The man tossing the coin was San Francisco right-handed pitcher Sergio Romo, an impish figure who throws furtive pitches low in the strike zone.  The post-Bonds Giants seem to view their nickname as a sort of ironic challenge, building a team not of brawny sluggers but of smooth swingers and artful pitchers, and Romo exemplifies the trend.  Standing five feet and ten inches and hunch-shrinking on the mound, he throws as if to make his pitches burrow toward the hitter, the baseball jutting up just at the strike zone’s lowest border, sometimes staying there and sometimes dipping back down.  He leaves hitters swinging at negatives and shadows and staring at strikes.

The at-bat began, Bruce entrenched and Romo twitchy, with a scooting fastball fouled away.  Bruce turned the next pitch, too, to the stands.  With an 0-2 count, Romo selected a changeup that ducked under the plate, but Bruce wasn’t fooled.  Bruce fouled the next pitch, another fastball, away, then the next, then three more.  Over the course of the at-bat, eight of Romo’s offerings would end up fouled off.

The crowd, taking these last-ditch protections of hope as signals of progress, grew louder with each spoiled pitch.  Bruce seems like a player out of his time, with a thick neck and cropped, parted hair, like he belongs to an era when ballplayers could appear shoulder-to-shoulder with superheroes in ten cent comic books, their swings repelling reptilian or space-agey villains.  And here, in 2012 in Cincinnati, he purveyed the same brand of childish belief, his defensive swings the final struggles, before the breakthrough, of the weary hero.  It was about time to get to it; there weren’t many pages left.

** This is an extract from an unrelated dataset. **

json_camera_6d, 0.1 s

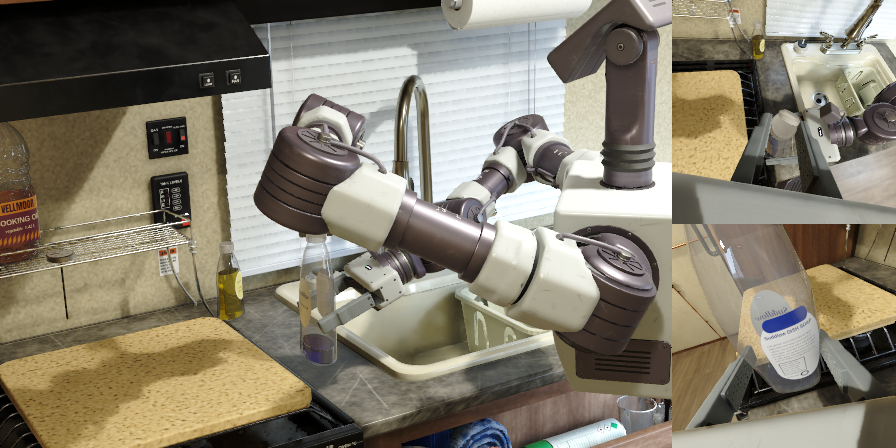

Another fastball darted in, Bruce turned and connected, and the ball settled in leftfielder Xavier Nady’s glove.  Moments later, Scott Rolen’s strikeout formalized what was evident in Bruce’s flyout; the game and series were over.

Something strange happens following games like this one, games that crystallize in one clean, important ninth-inning moment.  The final out arrives, the tension and hope get cut out, and a void remains, slowly filled by a more reasonable assessment of the contest’s events.  One realizes, a calmer temperament returning like blood to just-warmed fingers, the impact of the small events that had come before.  An error and a walk helped load the bases for Posey back in the fifth.  Bruce had been caught trying to steal third in the sixth.  The game reads less like a mad dash to the fateful point than a slow study of the wise, foolish, lucky, and unlucky.

Still, even the considerate fan returns to the memory of the ninth, as insistent as an itch.  Baseball trains us to think this way.  Ludwick and Votto stood there in plain sight, ready to jog home.  Bruce needed only to do something he’d done 34 times – didn’t it seem like more? – just this season.  The linearity of it all, the crisp presentation, appeals to the older parts of the mind, picking us up out of logic and plopping us down into faith.  A game defined by anticlimax and unrealized promise, baseball convinces us time and again of the hero.